Sunday, October 26, 2025

A Country Runs Like Hell By Filipinos

By Mortz C. Ortigoza, MPA


My kids and the Missus are going gaga with the controversial flick of the Castillian looking Philippines President Manuel L. Quezon. They are watching his documentaries at YouTube before going to the celluloid screen at Robinsons.
Photo grabs from the internet.

Geez, I taught Quezon in my History class in college for ten years.
I blamed him for the present misery of the Filipinos because our thieving leaders are getting worst as the years pass by.
The emphatic rabble rousing Quezon - as Resident Commissioner of the Philippines Islands in the U S House of Representatives from 1909 to 1916-- lobbied ardently in the early 1900's at the four walls of the hallowed U.S august chamber for independence from the Yanks.
“I would rather have a government run like hell by Filipinos than a government run like heaven by Americans. I want to tell you that I have, in my life, made no other remark which went around the world but that. There had been no paper in the United States, including a village paper, which did not print that statement, and I also had seen it printed in many newspapers in Europe. I would rather have a government run like hell by Filipinos than a government run like heaven by any foreigner. I said that once; I say it again, and I will always say it as long as I live. [Applause.]," excerpt of his speech on Civil Liberties Union at the Ateneo Auditorium, Manila on December 9, 1939.

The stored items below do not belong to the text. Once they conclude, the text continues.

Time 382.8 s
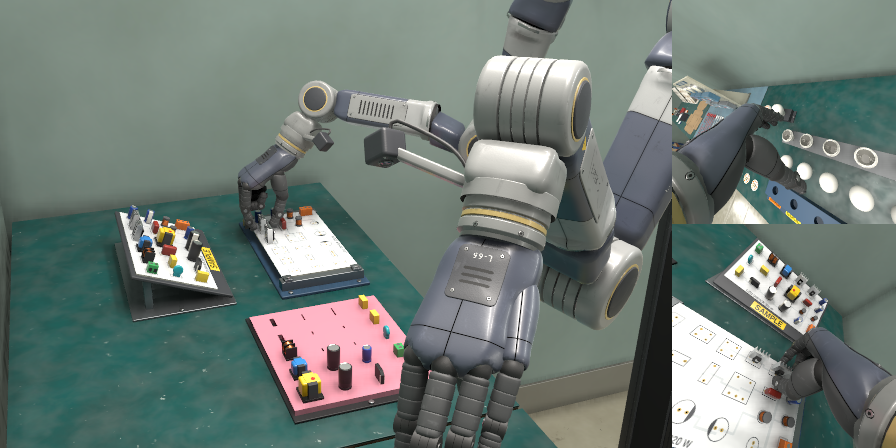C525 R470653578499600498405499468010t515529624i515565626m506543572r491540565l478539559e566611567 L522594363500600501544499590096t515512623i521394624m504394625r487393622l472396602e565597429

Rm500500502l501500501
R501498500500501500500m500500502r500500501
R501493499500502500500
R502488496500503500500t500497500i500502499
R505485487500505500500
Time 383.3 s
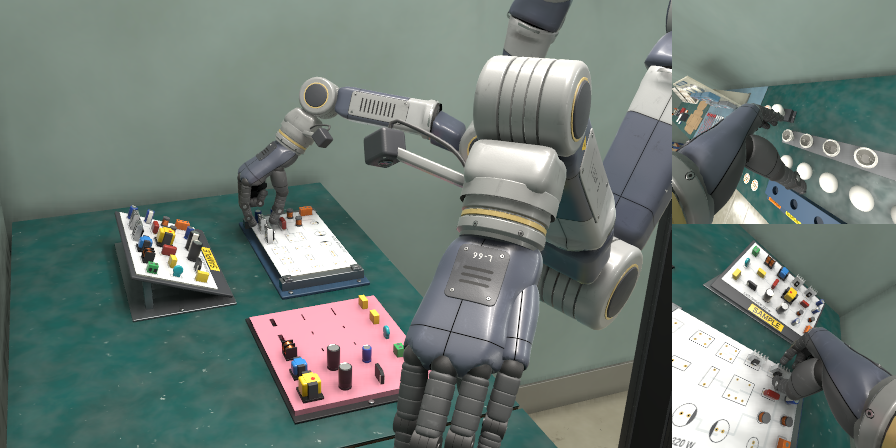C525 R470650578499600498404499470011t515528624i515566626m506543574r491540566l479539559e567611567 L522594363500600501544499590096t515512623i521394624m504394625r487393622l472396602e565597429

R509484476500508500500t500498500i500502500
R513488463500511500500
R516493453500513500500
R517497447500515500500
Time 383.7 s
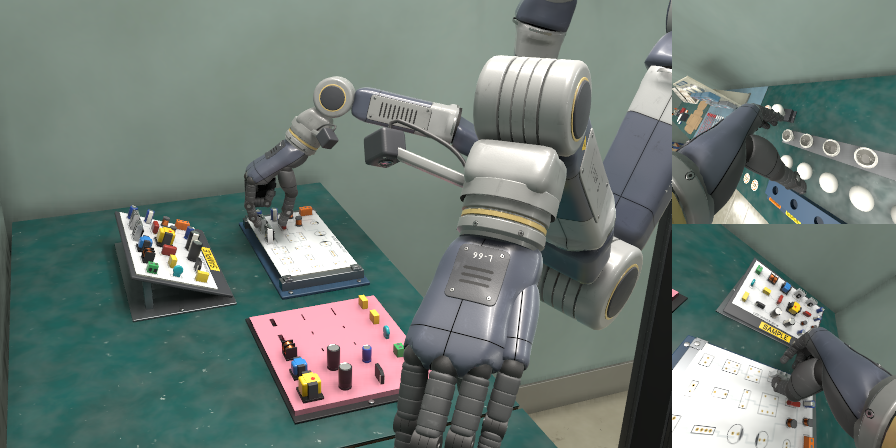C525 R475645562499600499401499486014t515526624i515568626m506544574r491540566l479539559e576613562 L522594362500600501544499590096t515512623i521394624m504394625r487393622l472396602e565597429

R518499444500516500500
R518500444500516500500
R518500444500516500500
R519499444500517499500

Quezon zealously espouses this independence stuff in and out of the country because of his naked ambition to be President of the Philippines.
If our leaders then emulated Puerto Rico and Guam ( bought by the U S for $20 million from Spain in the Treaty of Paris of 1898 that included the Philippines), our lives are better today than the hell given to us by the miscreant, knaves, and scoundrels at the DPWH, Customs, BIR, Malacanang, Congress, and what have you.

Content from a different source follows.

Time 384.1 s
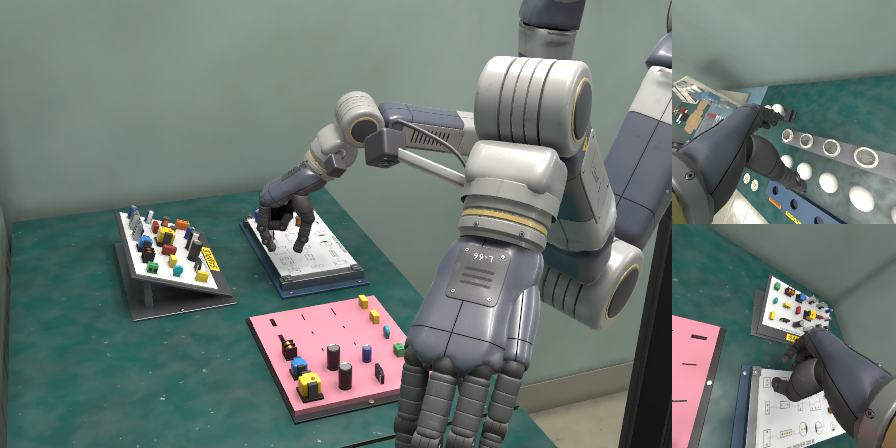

Imagine, from 1898 to 1946 we were part of America and our ascendants during those years of colonization enjoyed the economic bonanzas brought by its free trade. Goodies like sugar from the Philippines entered the gargantuan U.S market without a quota and a tariff because we were America then, sanamagan!

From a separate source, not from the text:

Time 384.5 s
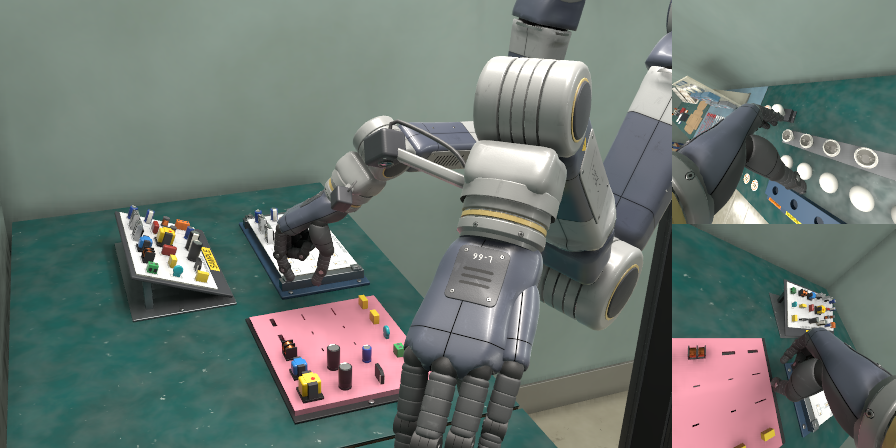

Our Asian neighbors during that time envied us economically.
If this forsaken country is part of the U.S as State or protectorate like Puerto Rico corruption is not this worse because the long arms of the American justice system could reach the bad guys wherever places they have hidden. You asked El Chapo of Mexico and that pineapple faced Panama President Antonio Noriega how effective the U.S law enforcement that made even hardcore world class narco exporter Pablo Escobar of Colombia shake in his shoes about the threat of extradition in the mainland U.S.A.
That's what we call deterrence!
Quezon played a crucial role in lobbying for the passage of the Jones Act in 1916, which paved the way for Philippine autonomy, and later helped secure the Tydings-McDuffie Independence Law in 1934.
And the scheming and ambitious Spanish born Pinoy from the rustic town of Baler, Tayabas Province (now Quezon) got his wishes: a presidential post where he rubbed elbows with his equivalent and former master U.S President Franklin D. Roosevelt and a hell run by corrupt Filipino leaders today to their constituents who are getting poorer as the days pass by.